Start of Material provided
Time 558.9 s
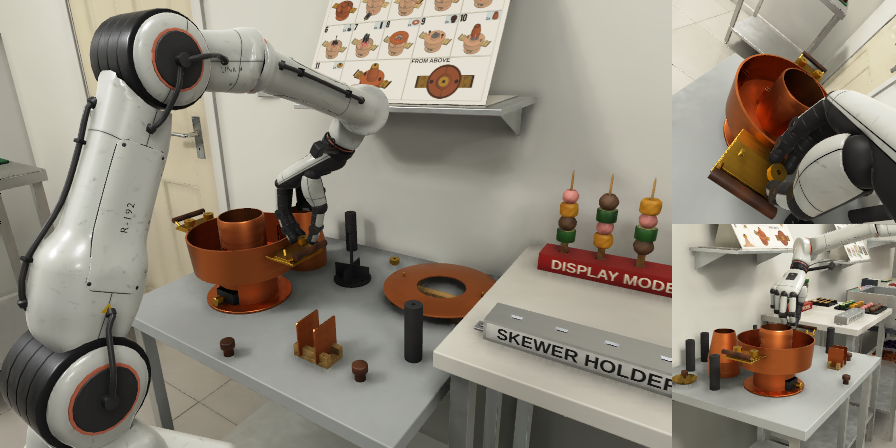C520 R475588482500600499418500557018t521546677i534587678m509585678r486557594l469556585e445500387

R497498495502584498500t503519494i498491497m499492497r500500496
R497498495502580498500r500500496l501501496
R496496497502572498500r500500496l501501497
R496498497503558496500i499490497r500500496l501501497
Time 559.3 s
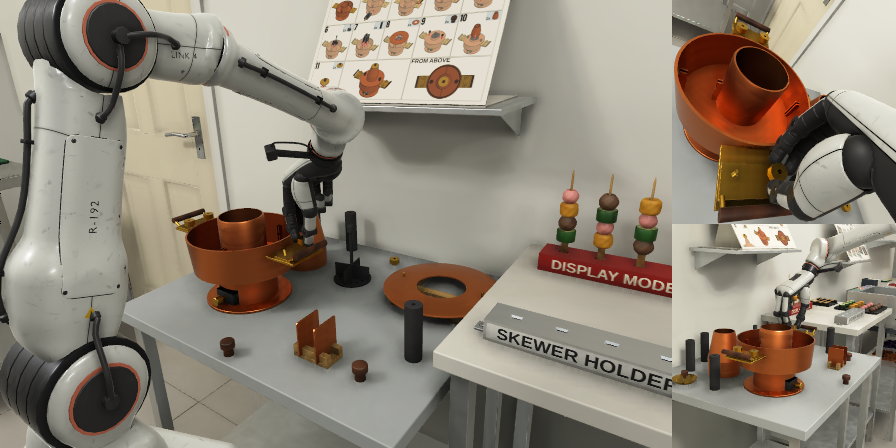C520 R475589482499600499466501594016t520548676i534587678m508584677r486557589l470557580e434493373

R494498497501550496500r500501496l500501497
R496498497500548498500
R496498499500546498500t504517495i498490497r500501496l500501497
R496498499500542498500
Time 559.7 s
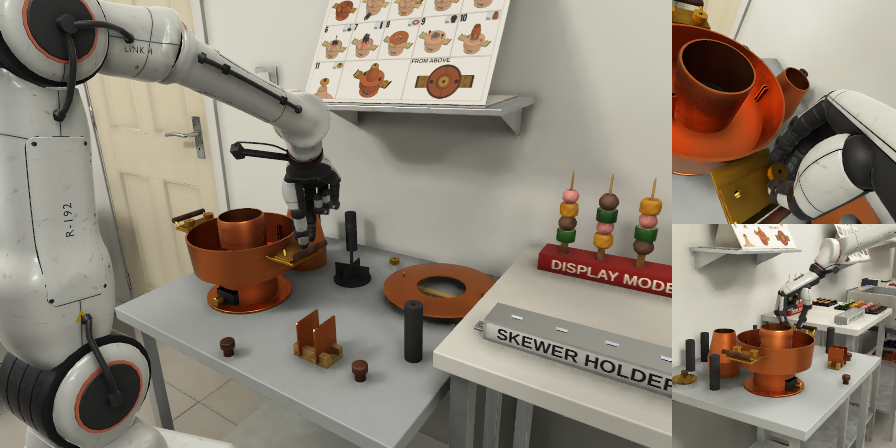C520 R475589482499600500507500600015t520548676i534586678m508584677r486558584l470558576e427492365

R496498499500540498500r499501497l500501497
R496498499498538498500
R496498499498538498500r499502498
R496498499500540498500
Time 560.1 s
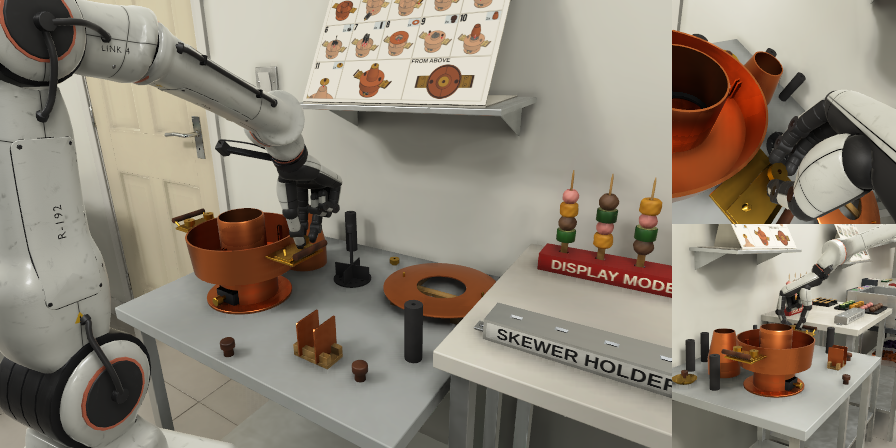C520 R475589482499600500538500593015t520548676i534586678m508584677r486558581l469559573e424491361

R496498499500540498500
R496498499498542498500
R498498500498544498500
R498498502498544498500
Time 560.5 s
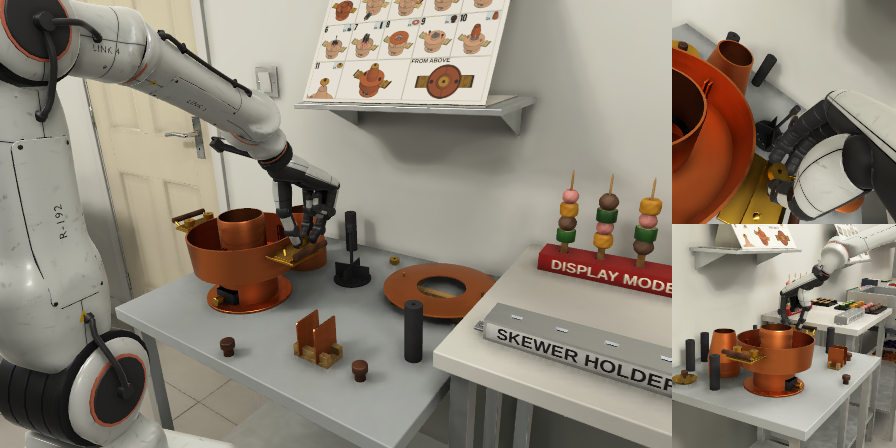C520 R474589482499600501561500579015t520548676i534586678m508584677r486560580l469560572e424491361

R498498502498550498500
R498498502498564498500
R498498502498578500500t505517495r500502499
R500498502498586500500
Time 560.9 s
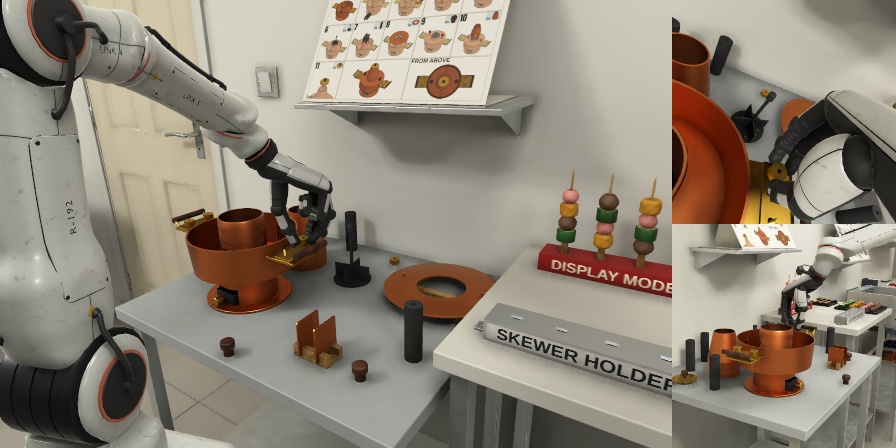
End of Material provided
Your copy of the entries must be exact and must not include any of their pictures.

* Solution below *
Time 558.9 s
C520 R475588482500600499418500557018t521546677i534587678m509585678r486557594l469556585e445500387

R497498495502584498500t503519494i498491497m499492497r500500496
R497498495502580498500r500500496l501501496
R496496497502572498500r500500496l501501497
R496498497503558496500i499490497r500500496l501501497
Time 559.3 s
C520 R475589482499600499466501594016t520548676i534587678m508584677r486557589l470557580e434493373

R494498497501550496500r500501496l500501497
R496498497500548498500
R496498499500546498500t504517495i498490497r500501496l500501497
R496498499500542498500
Time 559.7 s
C520 R475589482499600500507500600015t520548676i534586678m508584677r486558584l470558576e427492365

R496498499500540498500r499501497l500501497
R496498499498538498500
R496498499498538498500r499502498
R496498499500540498500
Time 560.1 s
C520 R475589482499600500538500593015t520548676i534586678m508584677r486558581l469559573e424491361

R496498499500540498500
R496498499498542498500
R498498500498544498500
R498498502498544498500
Time 560.5 s
C520 R474589482499600501561500579015t520548676i534586678m508584677r486560580l469560572e424491361

R498498502498550498500
R498498502498564498500
R498498502498578500500t505517495r500502499
R500498502498586500500
Time 560.9 s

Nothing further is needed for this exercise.